Tests focus on missing pregnant woman

Compiled from Times wires
© St. Petersburg Times
published April 17, 2003

RICHMOND, Calif. -- The investigation into two bodies found in San Francisco Bay is focused on determining whether they were Laci Peterson and the baby she was carrying, a state criminalist said Wednesday.

The state crime lab is comparing DNA from Peterson and her parents with tissue and bone taken from the decomposed bodies of a woman and infant boy found this week a mile apart on the rocky shoreline east of San Francisco.

"We don't have another person in mind," lab supervisor John Tonkyn said.

The 27-year-old substitute teacher vanished on Christmas Eve from her home in Modesto, 90 miles southeast of Richmond. Her husband, Scott Peterson, said he saw her as he left to go fishing that morning in Berkeley, not far from where the bodies were found.

The lab was analyzing cheek swabs taken from the missing woman's parents and hair from her hairbrush. Those findings will be compared with DNA from the bodies that were found.

Tonkyn said the lab wasn't using dental records because they were not provided with teeth from the Contra Costa County Coroner's office. "Sometimes not a full skeleton has been found," Tonkyn said.

Montana bar, called 'ideal' by Jack Kerouac, closes

BUTTE, Mont. -- The M&M Cigar Store, a landmark saloon for miners, gamblers and cowboys once described by beat poet Jack Kerouac as the ideal bar, closed after 113 years after the business manager filed for bankruptcy.

"It was not profitable any more," said Charles Bugni, 78, who had leased the business for nearly three decades. "This isn't a young man's joint, and the old-timers are passing away."

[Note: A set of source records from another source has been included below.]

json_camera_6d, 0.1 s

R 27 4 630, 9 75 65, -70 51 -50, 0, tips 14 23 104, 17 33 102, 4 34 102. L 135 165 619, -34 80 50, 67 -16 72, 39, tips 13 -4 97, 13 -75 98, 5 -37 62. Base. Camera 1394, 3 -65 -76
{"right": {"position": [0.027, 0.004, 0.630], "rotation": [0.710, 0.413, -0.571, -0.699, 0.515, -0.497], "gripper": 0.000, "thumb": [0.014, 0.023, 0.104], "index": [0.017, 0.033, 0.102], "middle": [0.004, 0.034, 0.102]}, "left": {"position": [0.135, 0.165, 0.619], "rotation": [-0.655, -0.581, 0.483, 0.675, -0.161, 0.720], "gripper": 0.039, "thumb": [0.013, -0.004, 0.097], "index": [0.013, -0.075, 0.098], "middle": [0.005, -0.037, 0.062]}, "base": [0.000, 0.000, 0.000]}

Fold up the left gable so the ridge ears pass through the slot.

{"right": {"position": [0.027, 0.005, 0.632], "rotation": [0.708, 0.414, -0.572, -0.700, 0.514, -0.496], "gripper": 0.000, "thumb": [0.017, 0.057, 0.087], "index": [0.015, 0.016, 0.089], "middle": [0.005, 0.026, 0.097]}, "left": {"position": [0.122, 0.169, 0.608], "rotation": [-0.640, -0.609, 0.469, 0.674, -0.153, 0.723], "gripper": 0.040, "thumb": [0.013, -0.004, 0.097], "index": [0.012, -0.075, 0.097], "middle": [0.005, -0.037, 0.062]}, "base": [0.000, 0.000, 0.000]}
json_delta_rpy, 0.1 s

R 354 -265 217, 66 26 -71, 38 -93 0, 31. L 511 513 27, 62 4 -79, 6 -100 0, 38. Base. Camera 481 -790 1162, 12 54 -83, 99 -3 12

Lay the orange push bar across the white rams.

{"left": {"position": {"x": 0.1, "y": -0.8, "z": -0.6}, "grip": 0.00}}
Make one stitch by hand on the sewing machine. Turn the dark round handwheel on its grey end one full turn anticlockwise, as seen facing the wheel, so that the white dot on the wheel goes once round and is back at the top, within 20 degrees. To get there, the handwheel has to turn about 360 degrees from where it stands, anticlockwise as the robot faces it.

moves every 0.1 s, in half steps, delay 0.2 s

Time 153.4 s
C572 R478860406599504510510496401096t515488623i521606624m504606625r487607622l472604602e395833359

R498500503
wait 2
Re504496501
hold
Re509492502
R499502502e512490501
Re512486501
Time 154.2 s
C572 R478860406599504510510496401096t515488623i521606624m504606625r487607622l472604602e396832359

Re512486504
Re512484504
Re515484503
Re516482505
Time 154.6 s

The beat poet Kerouac visited the M&M Bar and described it for Esquire magazine in 1970: "What characters in there: old prospectors, gamblers, whores, miners, Indians, cowboys, tobacco-chewing businessmen! . . . It was the end of my quest for an ideal bar."

Elsewhere . . .

POLLUTION DOWN, STUDY SAYS: Environmental pollution in North America dropped 5 percent between 1995 and 2000, according to a study by the Commission for Environmental Cooperation set up under the North American Free Trade Agreement.

The study released today said two of the most notable trends reflected in the overall decline are a 28 percent drop in the amount of chemicals emitted into the air and a 41 percent increase in the amount of chemicals sent largely to off-premise landfills.

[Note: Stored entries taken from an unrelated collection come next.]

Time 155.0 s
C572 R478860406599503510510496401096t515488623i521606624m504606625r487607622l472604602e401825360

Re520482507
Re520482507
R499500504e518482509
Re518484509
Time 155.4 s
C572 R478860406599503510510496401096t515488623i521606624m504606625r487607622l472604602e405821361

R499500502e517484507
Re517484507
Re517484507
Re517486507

COLORADO APPROVES SCHOOL VOUCHERS: Colorado Gov. Bill Owens signed a law Wednesday establishing the first state school voucher program since the U.S. Supreme Court declared such programs constitutional last year.

The law will allow a school district to provide vouchers to children in kindergarten through 12th grade who are eligible for free or reduced-cost school lunches if at least eight of its schools received low or unsatisfactory academic performance ratings.

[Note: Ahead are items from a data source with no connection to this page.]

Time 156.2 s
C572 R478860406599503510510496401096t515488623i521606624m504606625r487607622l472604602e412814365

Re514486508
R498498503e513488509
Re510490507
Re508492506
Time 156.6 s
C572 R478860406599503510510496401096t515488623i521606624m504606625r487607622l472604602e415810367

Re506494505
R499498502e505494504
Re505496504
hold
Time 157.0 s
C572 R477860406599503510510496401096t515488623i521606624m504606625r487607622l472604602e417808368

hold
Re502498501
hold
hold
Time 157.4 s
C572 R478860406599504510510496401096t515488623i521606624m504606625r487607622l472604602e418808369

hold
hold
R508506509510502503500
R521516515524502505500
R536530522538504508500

SALLIE MAE ERRORS: A computer error has forced Sallie Mae, the nation's largest provider of student loans, to increase the monthly payments of 800,000 borrowers.

Sallie Mae spokeswoman Kathleen deLaski said Wednesday the company expects 90 percent of the monthly increases to be $40 or less. The average increase, she added, should be $25 per month.

"It is our error and we're sending out letters apologizing for it," deLaski said.